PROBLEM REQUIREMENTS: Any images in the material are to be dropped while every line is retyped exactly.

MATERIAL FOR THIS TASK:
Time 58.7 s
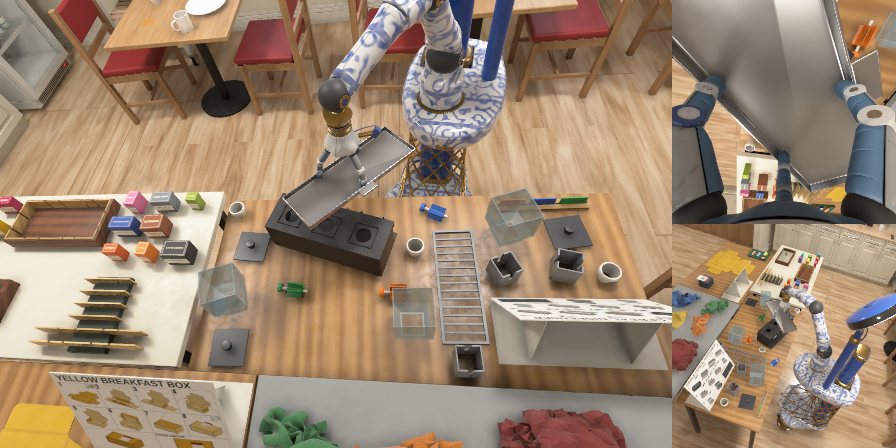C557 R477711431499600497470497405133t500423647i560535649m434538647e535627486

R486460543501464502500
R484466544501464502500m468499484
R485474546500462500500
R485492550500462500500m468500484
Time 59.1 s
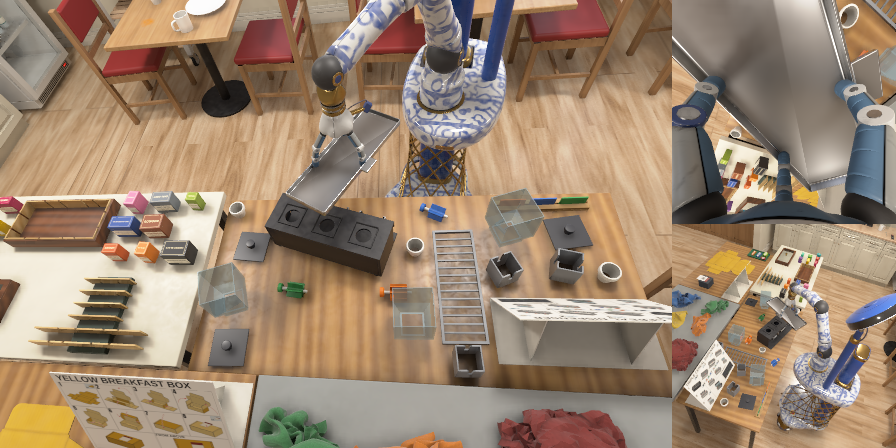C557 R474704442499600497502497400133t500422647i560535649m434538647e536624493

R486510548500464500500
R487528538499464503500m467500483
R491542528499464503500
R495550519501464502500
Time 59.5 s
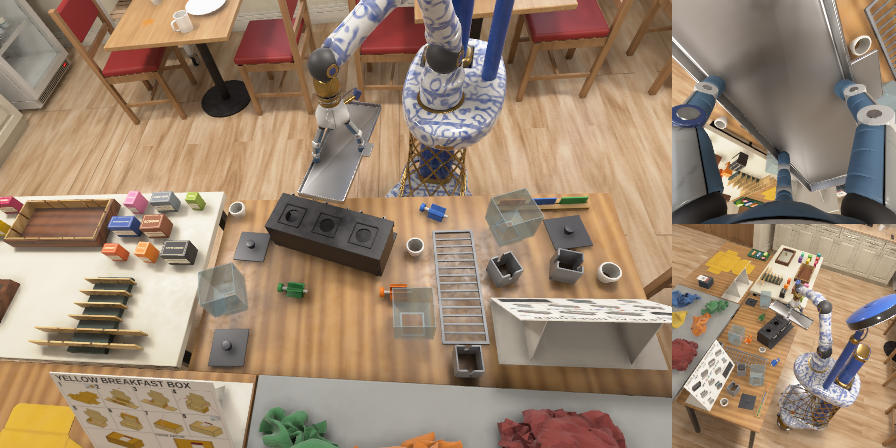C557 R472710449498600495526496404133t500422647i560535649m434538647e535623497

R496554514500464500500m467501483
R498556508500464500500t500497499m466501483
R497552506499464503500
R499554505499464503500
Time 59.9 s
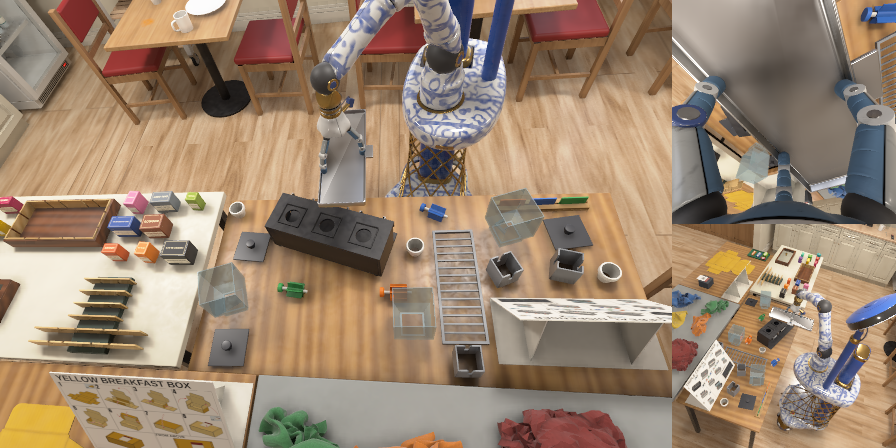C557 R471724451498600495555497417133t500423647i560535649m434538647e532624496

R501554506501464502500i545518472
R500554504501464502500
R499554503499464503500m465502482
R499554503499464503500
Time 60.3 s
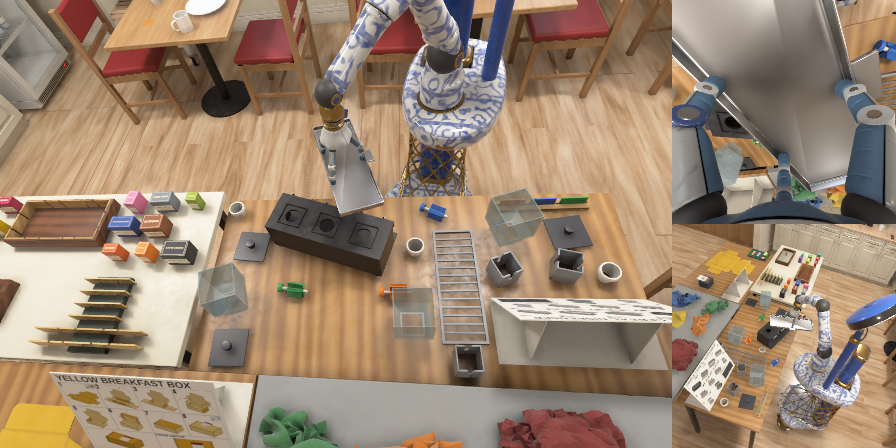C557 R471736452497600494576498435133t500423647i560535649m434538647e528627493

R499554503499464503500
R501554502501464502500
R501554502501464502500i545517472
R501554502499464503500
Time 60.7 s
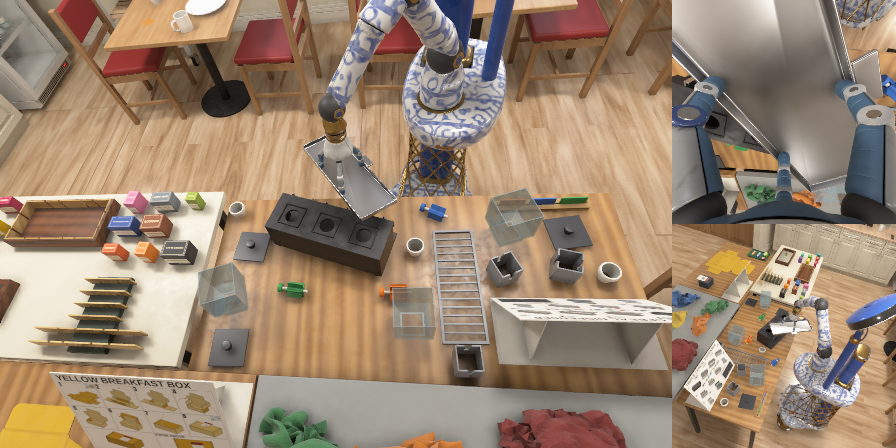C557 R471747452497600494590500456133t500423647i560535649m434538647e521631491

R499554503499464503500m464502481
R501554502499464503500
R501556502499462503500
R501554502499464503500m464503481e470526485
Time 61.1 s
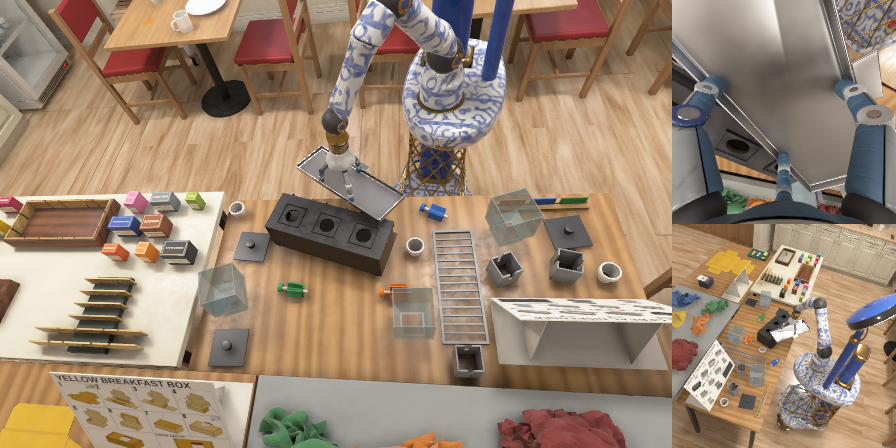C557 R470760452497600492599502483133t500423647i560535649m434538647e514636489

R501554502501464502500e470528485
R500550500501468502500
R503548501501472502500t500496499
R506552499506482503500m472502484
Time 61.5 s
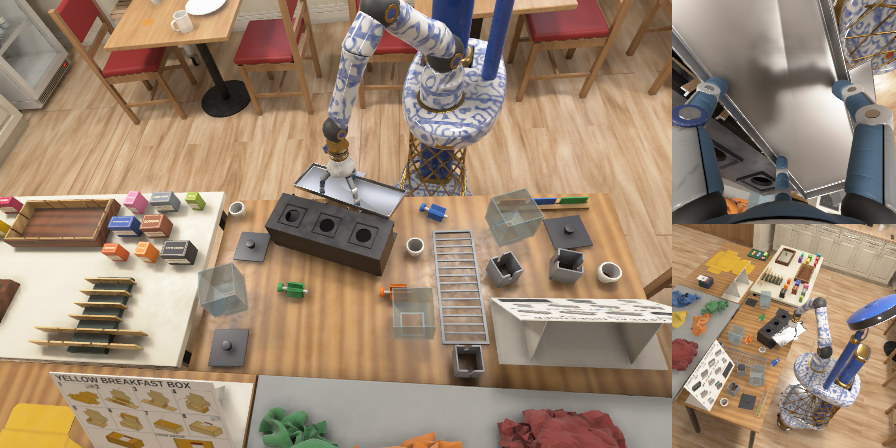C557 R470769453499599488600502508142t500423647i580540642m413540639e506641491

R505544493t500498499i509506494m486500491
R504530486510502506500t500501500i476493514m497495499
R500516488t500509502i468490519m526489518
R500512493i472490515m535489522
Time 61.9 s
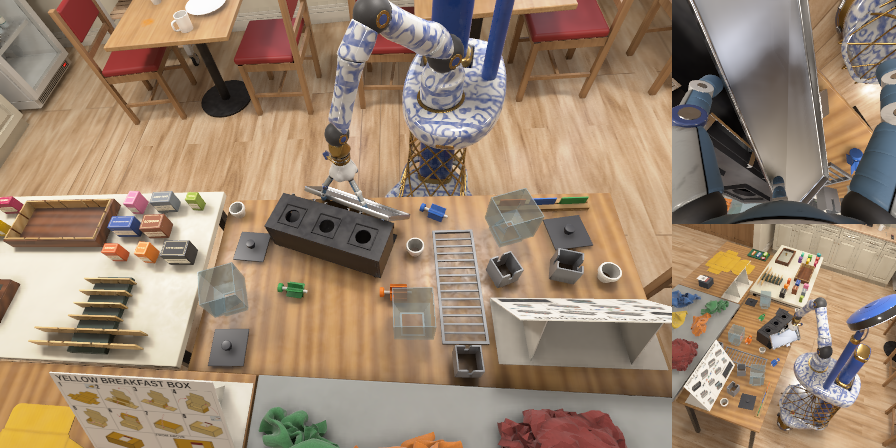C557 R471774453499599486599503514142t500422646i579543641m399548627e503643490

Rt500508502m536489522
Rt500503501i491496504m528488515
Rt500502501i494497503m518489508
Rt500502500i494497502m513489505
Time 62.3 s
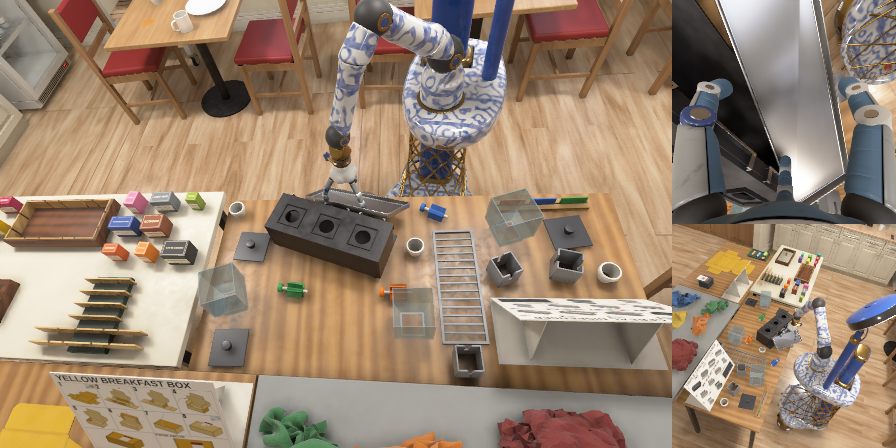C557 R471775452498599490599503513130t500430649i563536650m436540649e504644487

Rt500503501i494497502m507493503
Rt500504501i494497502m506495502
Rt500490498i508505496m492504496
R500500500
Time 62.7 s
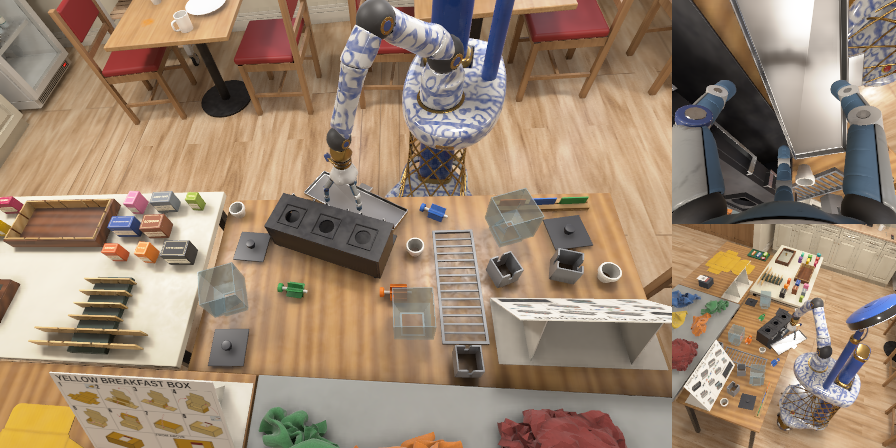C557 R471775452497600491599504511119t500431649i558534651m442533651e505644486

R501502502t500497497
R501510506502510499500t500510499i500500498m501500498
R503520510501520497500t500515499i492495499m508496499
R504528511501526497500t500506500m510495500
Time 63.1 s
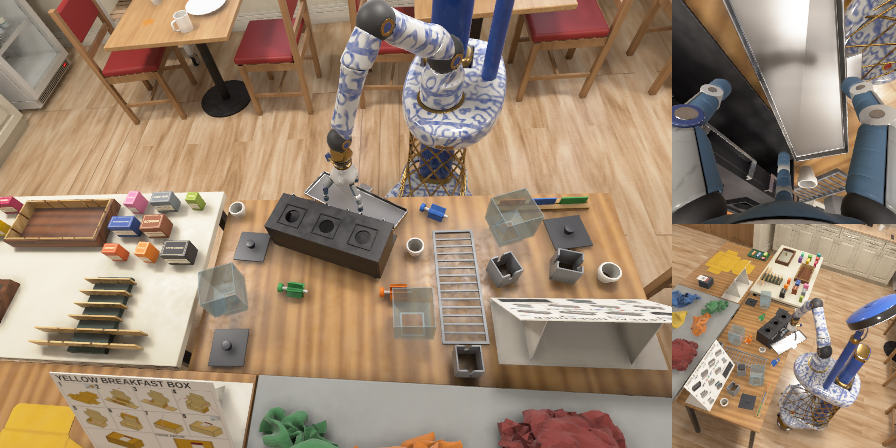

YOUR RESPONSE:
Time 58.7 s
C557 R477711431499600497470497405133t500423647i560535649m434538647e535627486

R486460543501464502500
R484466544501464502500m468499484
R485474546500462500500
R485492550500462500500m468500484
Time 59.1 s
C557 R474704442499600497502497400133t500422647i560535649m434538647e536624493

R486510548500464500500
R487528538499464503500m467500483
R491542528499464503500
R495550519501464502500
Time 59.5 s
C557 R472710449498600495526496404133t500422647i560535649m434538647e535623497

R496554514500464500500m467501483
R498556508500464500500t500497499m466501483
R497552506499464503500
R499554505499464503500
Time 59.9 s
C557 R471724451498600495555497417133t500423647i560535649m434538647e532624496

R501554506501464502500i545518472
R500554504501464502500
R499554503499464503500m465502482
R499554503499464503500
Time 60.3 s
C557 R471736452497600494576498435133t500423647i560535649m434538647e528627493

R499554503499464503500
R501554502501464502500
R501554502501464502500i545517472
R501554502499464503500
Time 60.7 s
C557 R471747452497600494590500456133t500423647i560535649m434538647e521631491

R499554503499464503500m464502481
R501554502499464503500
R501556502499462503500
R501554502499464503500m464503481e470526485
Time 61.1 s
C557 R470760452497600492599502483133t500423647i560535649m434538647e514636489

R501554502501464502500e470528485
R500550500501468502500
R503548501501472502500t500496499
R506552499506482503500m472502484
Time 61.5 s
C557 R470769453499599488600502508142t500423647i580540642m413540639e506641491

R505544493t500498499i509506494m486500491
R504530486510502506500t500501500i476493514m497495499
R500516488t500509502i468490519m526489518
R500512493i472490515m535489522
Time 61.9 s
C557 R471774453499599486599503514142t500422646i579543641m399548627e503643490

Rt500508502m536489522
Rt500503501i491496504m528488515
Rt500502501i494497503m518489508
Rt500502500i494497502m513489505
Time 62.3 s
C557 R471775452498599490599503513130t500430649i563536650m436540649e504644487

Rt500503501i494497502m507493503
Rt500504501i494497502m506495502
Rt500490498i508505496m492504496
R500500500
Time 62.7 s
C557 R471775452497600491599504511119t500431649i558534651m442533651e505644486

R501502502t500497497
R501510506502510499500t500510499i500500498m501500498
R503520510501520497500t500515499i492495499m508496499
R504528511501526497500t500506500m510495500
Time 63.1 s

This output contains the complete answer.